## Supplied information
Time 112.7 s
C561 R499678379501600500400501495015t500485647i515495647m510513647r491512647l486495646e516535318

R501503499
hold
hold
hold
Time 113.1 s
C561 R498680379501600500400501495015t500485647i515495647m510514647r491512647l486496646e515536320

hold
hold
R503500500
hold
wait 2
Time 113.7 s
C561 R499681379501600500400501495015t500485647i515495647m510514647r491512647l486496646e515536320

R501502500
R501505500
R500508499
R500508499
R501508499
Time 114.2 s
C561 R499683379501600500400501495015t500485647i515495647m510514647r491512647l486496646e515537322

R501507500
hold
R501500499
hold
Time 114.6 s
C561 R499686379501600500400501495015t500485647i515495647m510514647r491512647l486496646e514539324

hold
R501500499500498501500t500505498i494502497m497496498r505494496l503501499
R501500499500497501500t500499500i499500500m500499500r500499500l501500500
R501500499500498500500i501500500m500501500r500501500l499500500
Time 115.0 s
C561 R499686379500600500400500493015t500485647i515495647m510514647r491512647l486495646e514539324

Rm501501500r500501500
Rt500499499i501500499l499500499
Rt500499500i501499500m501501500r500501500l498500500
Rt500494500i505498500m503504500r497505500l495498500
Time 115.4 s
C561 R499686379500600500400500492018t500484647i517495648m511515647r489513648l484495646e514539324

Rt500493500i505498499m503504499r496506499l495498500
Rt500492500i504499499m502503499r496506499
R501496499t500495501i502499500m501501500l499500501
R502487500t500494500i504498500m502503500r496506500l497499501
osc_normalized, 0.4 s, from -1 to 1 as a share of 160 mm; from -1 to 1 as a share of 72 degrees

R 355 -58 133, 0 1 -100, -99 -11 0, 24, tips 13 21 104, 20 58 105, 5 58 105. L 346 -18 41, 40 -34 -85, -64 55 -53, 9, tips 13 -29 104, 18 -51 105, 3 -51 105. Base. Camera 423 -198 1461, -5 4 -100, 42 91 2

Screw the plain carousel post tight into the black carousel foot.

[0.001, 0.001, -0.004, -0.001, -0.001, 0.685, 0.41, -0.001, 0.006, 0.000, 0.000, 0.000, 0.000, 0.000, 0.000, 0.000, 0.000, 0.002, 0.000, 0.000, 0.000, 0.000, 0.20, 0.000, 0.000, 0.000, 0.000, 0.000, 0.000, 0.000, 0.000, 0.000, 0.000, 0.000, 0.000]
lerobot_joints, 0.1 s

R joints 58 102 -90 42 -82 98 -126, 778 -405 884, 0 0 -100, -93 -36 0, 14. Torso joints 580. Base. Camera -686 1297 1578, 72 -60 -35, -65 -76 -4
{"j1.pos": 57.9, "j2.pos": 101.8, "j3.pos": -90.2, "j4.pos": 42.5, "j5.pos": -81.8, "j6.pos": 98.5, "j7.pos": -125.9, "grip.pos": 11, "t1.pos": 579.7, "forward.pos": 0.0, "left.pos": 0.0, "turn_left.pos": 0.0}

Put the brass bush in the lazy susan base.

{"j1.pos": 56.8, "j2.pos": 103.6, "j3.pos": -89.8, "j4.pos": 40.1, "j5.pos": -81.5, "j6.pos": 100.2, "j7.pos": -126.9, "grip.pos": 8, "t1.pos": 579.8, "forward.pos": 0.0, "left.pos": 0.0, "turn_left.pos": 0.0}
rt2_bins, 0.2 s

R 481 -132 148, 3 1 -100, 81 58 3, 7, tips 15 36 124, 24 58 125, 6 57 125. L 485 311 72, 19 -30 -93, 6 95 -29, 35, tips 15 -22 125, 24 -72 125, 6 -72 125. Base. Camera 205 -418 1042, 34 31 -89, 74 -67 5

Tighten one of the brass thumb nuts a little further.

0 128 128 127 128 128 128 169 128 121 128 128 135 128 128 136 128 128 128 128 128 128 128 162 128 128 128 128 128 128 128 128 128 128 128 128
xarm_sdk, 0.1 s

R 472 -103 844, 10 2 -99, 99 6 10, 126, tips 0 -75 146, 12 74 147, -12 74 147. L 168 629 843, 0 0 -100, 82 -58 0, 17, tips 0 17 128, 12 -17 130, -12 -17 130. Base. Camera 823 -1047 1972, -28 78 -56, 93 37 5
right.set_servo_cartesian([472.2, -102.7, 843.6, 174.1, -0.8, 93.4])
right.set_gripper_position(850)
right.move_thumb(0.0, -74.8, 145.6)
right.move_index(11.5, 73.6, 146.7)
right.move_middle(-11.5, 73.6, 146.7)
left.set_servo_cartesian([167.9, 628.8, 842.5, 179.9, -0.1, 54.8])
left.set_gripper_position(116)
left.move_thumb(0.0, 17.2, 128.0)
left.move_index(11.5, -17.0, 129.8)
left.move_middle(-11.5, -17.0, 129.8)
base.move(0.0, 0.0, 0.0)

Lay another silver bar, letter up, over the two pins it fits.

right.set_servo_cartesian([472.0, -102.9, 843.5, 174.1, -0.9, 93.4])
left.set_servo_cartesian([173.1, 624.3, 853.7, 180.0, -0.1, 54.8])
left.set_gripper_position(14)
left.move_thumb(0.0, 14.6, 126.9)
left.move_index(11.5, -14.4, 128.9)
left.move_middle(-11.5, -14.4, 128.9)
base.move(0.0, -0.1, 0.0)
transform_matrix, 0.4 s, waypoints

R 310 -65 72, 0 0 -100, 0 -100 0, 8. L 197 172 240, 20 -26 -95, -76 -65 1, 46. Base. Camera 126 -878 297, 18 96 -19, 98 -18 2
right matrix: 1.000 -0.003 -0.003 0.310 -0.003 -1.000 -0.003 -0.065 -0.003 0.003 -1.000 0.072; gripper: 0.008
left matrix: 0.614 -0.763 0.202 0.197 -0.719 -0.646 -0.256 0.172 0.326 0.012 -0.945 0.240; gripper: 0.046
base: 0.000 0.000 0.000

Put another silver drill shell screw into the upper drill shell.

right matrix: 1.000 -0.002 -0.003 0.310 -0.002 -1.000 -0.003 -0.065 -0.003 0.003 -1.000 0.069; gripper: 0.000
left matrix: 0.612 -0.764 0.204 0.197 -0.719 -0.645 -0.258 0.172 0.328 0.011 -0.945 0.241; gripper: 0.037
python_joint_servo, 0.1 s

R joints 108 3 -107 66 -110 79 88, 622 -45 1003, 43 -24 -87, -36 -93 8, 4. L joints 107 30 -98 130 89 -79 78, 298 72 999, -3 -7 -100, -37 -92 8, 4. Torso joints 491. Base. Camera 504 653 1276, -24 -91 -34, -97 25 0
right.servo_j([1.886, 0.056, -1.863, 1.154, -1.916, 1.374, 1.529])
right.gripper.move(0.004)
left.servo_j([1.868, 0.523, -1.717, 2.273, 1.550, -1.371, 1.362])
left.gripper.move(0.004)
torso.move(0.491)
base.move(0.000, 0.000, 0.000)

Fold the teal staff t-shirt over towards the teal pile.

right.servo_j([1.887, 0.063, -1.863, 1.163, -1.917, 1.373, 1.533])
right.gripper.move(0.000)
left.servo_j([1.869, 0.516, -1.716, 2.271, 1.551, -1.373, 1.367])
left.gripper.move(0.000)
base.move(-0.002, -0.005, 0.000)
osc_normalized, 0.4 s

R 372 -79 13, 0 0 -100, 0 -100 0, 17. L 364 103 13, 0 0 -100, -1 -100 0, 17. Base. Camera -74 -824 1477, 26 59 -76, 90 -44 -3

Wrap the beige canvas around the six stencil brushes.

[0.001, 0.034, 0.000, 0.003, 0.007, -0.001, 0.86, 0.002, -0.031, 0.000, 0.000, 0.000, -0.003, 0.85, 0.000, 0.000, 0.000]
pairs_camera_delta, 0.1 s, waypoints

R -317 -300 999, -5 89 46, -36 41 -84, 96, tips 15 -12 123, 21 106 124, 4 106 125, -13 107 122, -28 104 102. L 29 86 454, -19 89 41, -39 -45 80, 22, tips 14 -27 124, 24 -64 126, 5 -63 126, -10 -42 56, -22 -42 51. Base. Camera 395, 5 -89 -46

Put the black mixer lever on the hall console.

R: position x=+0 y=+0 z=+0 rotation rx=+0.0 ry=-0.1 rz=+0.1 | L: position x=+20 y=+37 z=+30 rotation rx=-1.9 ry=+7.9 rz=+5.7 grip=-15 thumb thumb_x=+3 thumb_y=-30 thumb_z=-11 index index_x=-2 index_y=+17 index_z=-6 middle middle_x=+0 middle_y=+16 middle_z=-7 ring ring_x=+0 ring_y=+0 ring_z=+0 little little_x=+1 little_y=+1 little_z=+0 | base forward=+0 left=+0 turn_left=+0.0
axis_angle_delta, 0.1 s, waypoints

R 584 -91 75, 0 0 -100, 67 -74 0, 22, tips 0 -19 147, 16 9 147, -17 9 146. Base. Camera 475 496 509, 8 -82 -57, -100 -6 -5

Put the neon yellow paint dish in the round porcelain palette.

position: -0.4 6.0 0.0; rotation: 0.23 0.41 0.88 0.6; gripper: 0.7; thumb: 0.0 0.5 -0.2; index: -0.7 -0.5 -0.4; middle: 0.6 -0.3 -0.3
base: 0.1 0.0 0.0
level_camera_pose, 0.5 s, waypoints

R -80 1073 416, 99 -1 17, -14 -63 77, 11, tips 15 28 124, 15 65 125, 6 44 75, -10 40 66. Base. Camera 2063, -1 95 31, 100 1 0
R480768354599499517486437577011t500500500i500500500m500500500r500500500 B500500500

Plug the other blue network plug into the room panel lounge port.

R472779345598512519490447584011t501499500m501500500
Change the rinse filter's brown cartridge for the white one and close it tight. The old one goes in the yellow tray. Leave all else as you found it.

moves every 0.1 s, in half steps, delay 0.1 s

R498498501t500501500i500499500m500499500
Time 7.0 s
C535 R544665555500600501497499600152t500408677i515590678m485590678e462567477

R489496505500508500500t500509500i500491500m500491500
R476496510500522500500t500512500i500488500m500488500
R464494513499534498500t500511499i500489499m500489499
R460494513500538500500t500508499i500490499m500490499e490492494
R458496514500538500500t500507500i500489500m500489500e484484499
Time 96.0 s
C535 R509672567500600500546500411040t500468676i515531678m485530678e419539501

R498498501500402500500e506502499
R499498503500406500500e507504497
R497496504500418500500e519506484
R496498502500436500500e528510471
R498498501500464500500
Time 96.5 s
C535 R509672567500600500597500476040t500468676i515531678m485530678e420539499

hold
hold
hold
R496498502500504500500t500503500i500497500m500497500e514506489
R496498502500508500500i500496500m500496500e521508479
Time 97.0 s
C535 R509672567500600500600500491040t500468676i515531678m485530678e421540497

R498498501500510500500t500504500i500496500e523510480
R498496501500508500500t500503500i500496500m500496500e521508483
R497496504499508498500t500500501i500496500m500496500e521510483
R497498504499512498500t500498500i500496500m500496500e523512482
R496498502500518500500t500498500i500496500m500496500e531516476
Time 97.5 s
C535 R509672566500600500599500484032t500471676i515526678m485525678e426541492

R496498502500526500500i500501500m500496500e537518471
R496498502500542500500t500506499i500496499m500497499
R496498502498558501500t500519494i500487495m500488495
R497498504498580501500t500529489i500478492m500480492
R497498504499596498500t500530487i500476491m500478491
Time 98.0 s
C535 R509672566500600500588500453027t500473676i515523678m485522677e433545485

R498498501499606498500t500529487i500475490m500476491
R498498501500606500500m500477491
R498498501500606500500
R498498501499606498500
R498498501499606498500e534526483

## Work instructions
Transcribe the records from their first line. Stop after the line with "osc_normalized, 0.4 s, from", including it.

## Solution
Time 112.7 s
C561 R499678379501600500400501495015t500485647i515495647m510513647r491512647l486495646e516535318

R501503499
hold
hold
hold
Time 113.1 s
C561 R498680379501600500400501495015t500485647i515495647m510514647r491512647l486496646e515536320

hold
hold
R503500500
hold
wait 2
Time 113.7 s
C561 R499681379501600500400501495015t500485647i515495647m510514647r491512647l486496646e515536320

R501502500
R501505500
R500508499
R500508499
R501508499
Time 114.2 s
C561 R499683379501600500400501495015t500485647i515495647m510514647r491512647l486496646e515537322

R501507500
hold
R501500499
hold
Time 114.6 s
C561 R499686379501600500400501495015t500485647i515495647m510514647r491512647l486496646e514539324

hold
R501500499500498501500t500505498i494502497m497496498r505494496l503501499
R501500499500497501500t500499500i499500500m500499500r500499500l501500500
R501500499500498500500i501500500m500501500r500501500l499500500
Time 115.0 s
C561 R499686379500600500400500493015t500485647i515495647m510514647r491512647l486495646e514539324

Rm501501500r500501500
Rt500499499i501500499l499500499
Rt500499500i501499500m501501500r500501500l498500500
Rt500494500i505498500m503504500r497505500l495498500
Time 115.4 s
C561 R499686379500600500400500492018t500484647i517495648m511515647r489513648l484495646e514539324

Rt500493500i505498499m503504499r496506499l495498500
Rt500492500i504499499m502503499r496506499
R501496499t500495501i502499500m501501500l499500501
R502487500t500494500i504498500m502503500r496506500l497499501
osc_normalized, 0.4 s, from -1 to 1 as a share of 160 mm; from -1 to 1 as a share of 72 degrees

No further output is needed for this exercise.